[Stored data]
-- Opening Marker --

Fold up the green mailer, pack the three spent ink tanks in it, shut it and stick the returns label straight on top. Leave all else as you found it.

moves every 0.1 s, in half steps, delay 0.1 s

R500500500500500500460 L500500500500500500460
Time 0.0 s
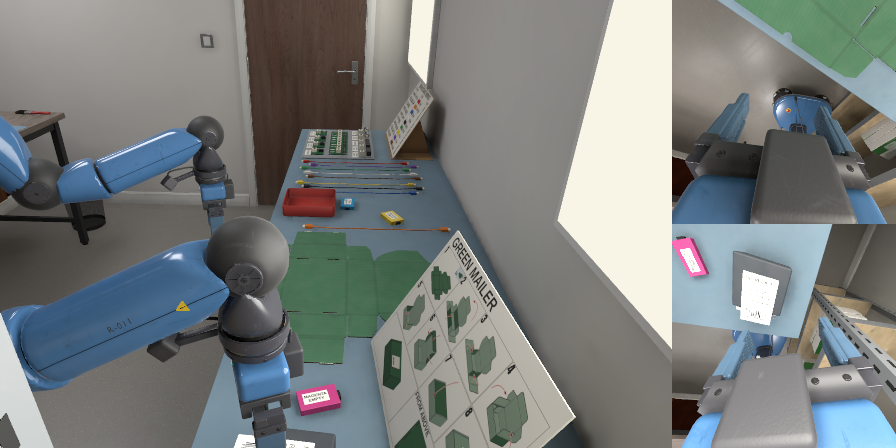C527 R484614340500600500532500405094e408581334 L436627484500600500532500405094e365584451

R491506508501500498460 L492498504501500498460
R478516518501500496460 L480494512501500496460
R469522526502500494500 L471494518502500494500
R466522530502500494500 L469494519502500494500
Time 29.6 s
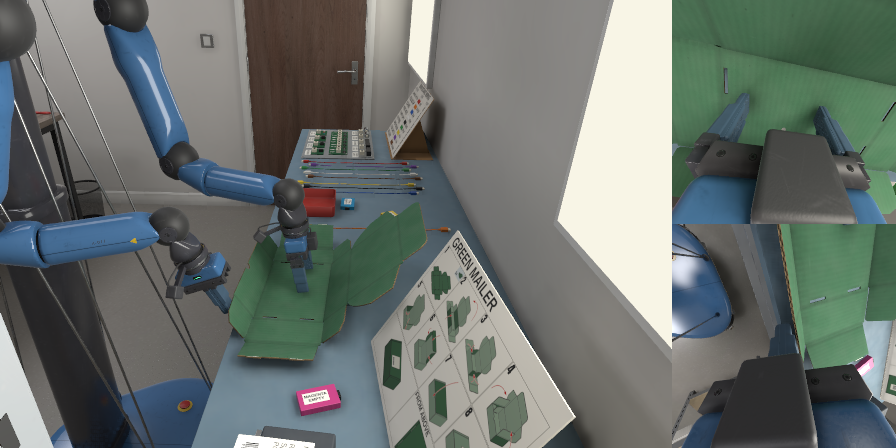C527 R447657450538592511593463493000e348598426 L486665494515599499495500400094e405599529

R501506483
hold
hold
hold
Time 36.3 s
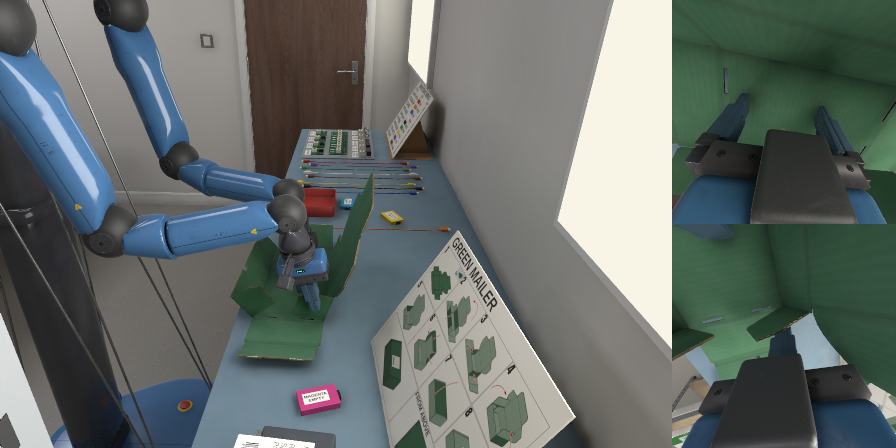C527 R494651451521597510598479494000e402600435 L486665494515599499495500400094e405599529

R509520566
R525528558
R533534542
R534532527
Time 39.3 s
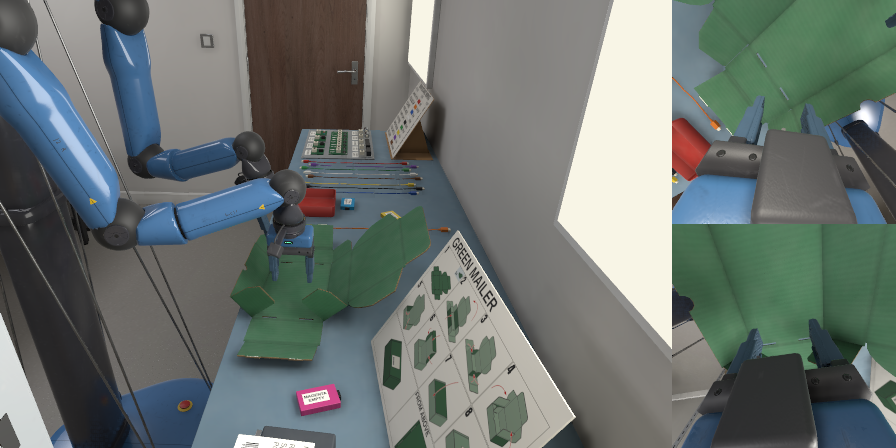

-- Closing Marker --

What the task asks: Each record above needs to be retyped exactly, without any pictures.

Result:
Fold up the green mailer, pack the three spent ink tanks in it, shut it and stick the returns label straight on top. Leave all else as you found it.

moves every 0.1 s, in half steps, delay 0.1 s

R500500500500500500460 L500500500500500500460
Time 0.0 s
C527 R484614340500600500532500405094e408581334 L436627484500600500532500405094e365584451

R491506508501500498460 L492498504501500498460
R478516518501500496460 L480494512501500496460
R469522526502500494500 L471494518502500494500
R466522530502500494500 L469494519502500494500
Time 29.6 s
C527 R447657450538592511593463493000e348598426 L486665494515599499495500400094e405599529

R501506483
hold
hold
hold
Time 36.3 s
C527 R494651451521597510598479494000e402600435 L486665494515599499495500400094e405599529

R509520566
R525528558
R533534542
R534532527
Time 39.3 s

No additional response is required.